Elvis Presley non è morto e ne ho le prove, canta con la sua inconfondibile voce in alcuni pezzi del nuovo Dirty Beaches, “Badlands“. Certo, sembra messo male ma è ancora vivo!
Tornando alla realtà, questo è un disco di Alex Zhang Hungtai aka Dirty Beaches, un Taiwanese espatriato in Canada che ripropone un rockabilly triturato, malato ed evidentemente registrato nelle mura domestiche con pochissimi mezzi a disposizione.
L’album è salomonicamente diviso in due parti ben distinte e caratterizzate da sound differenti.
Nei primi 4 pezzi il nostro si traveste da Elvis e, dopo aver abusato di sostanze stuperfacenti, canta su basi che pescano dai canoni Rockabilly contaminate da suoni industrial, wave, ipnotiche e psicotiche.
Esemplare di questa prima metà dell’album, l’iniziare Speedway King
Nella seconda metà del disco si cambia completamente registro, il sound rimane sempre retrò ma qui le atmosfere si fanno romantiche, benché comunque dimesse e rassegnate. Ed è proprio in questa seconda metà del disco che Dirty Beaches mette da parte la sua voglia di stupire per esprimere al meglio il suo talento.
Lord Knows Best è un brano ipnotico, romantico e disperato allo stesso tempo. Un pezzo che non avrebbe sfigurato nella colonna sonora di Twin Peaks (o di un qualunque film di Lynch).

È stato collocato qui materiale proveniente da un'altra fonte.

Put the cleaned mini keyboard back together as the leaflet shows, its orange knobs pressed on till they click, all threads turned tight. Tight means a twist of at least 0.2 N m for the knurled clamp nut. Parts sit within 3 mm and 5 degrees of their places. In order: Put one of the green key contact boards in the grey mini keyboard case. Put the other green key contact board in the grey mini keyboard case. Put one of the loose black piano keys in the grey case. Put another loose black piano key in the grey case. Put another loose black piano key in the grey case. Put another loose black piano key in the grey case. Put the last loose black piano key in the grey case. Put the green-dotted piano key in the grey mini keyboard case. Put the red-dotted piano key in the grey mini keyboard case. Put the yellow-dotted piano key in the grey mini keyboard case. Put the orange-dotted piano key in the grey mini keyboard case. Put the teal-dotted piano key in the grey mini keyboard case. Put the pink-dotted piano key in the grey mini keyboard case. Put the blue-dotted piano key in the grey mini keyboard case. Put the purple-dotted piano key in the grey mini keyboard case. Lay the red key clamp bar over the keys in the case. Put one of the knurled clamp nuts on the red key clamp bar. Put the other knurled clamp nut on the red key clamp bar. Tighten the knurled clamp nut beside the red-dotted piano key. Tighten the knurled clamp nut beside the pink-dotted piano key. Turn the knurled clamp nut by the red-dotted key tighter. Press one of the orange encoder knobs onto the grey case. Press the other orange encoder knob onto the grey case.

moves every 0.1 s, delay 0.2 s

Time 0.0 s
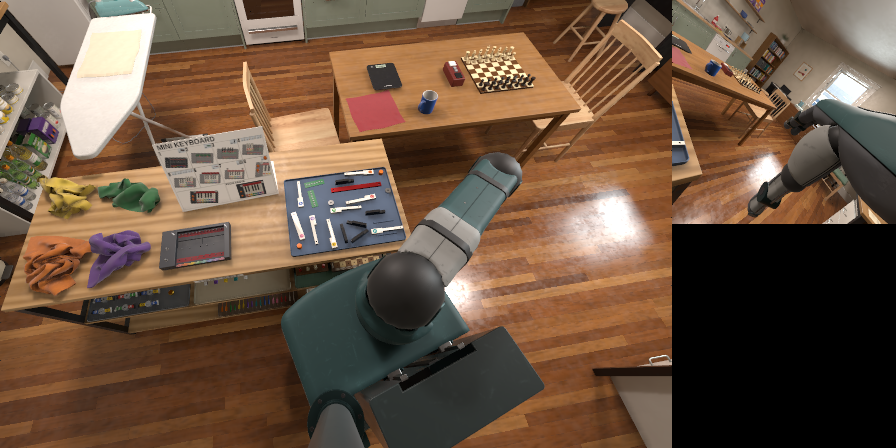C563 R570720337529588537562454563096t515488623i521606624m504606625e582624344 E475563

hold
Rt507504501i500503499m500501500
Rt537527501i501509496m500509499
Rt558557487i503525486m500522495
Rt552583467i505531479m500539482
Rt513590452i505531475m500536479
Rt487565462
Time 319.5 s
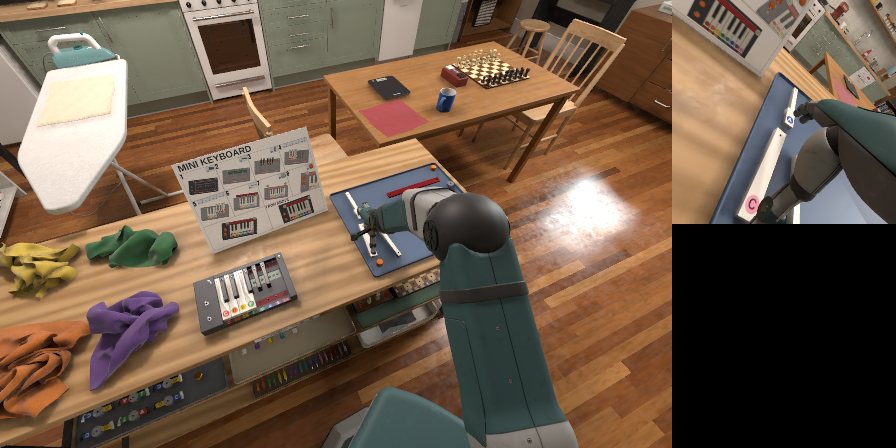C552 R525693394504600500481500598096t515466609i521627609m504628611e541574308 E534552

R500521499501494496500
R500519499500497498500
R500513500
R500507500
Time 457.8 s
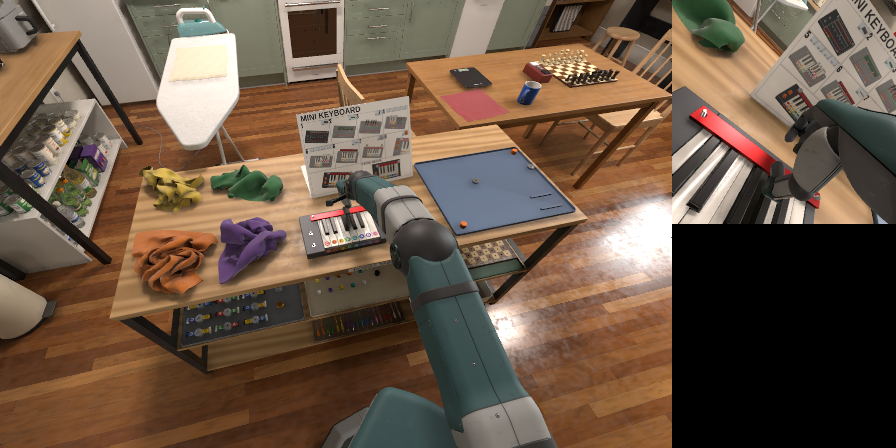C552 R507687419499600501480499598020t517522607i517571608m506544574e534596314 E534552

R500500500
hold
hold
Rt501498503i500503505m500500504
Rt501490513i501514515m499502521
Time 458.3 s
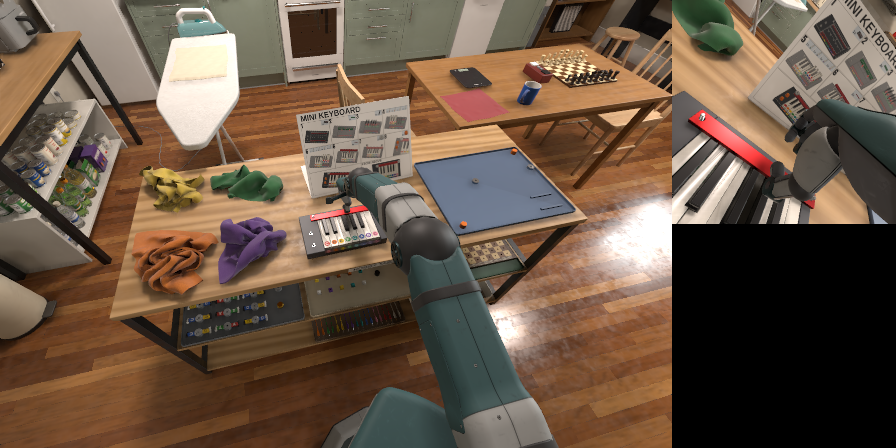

Per non parlare dell’ambientale e marziale pezzo di chiusura “Hotel“, o di “Black Nylon”, pezzo che sarebbe potuto uscire dal repertorio dei Portishead.
Le due anime dell’album, ognuna con la propria bellezza, concorrono a rendere questo lavoro speciale. Personalmente apprezzo di più la parte romantica e disperata, ma tutto il (seppur breve) lavoro è meritevole. Ora tocca affidarsi ad un buon produttore e aspettare di vedere quelle delle due strade delineate sarà quella che Alex seguirà. Noi, nel frattempo, continueremo a farci ammaliare da questo Badlands.
Badlands. Ovvero la storia di una fuga, la cronaca di una liberatoria evasione dalle sordide contraddizioni metropolitane, bassifondi maledetti da cui allontanarsi senza alcun rimpianto attraverso “centinaia di autostrade”, lunghe quanto la voglia di lasciarsi quel mondo alle spalle.
Neppure 30 minuti di musica (non sarebbe meglio parlare di ep?), ma tratti di classe. Servirà certamente, per darle più corpo, decidere quale prendere tra le due direzioni in cui questo “Badlands” si scinde.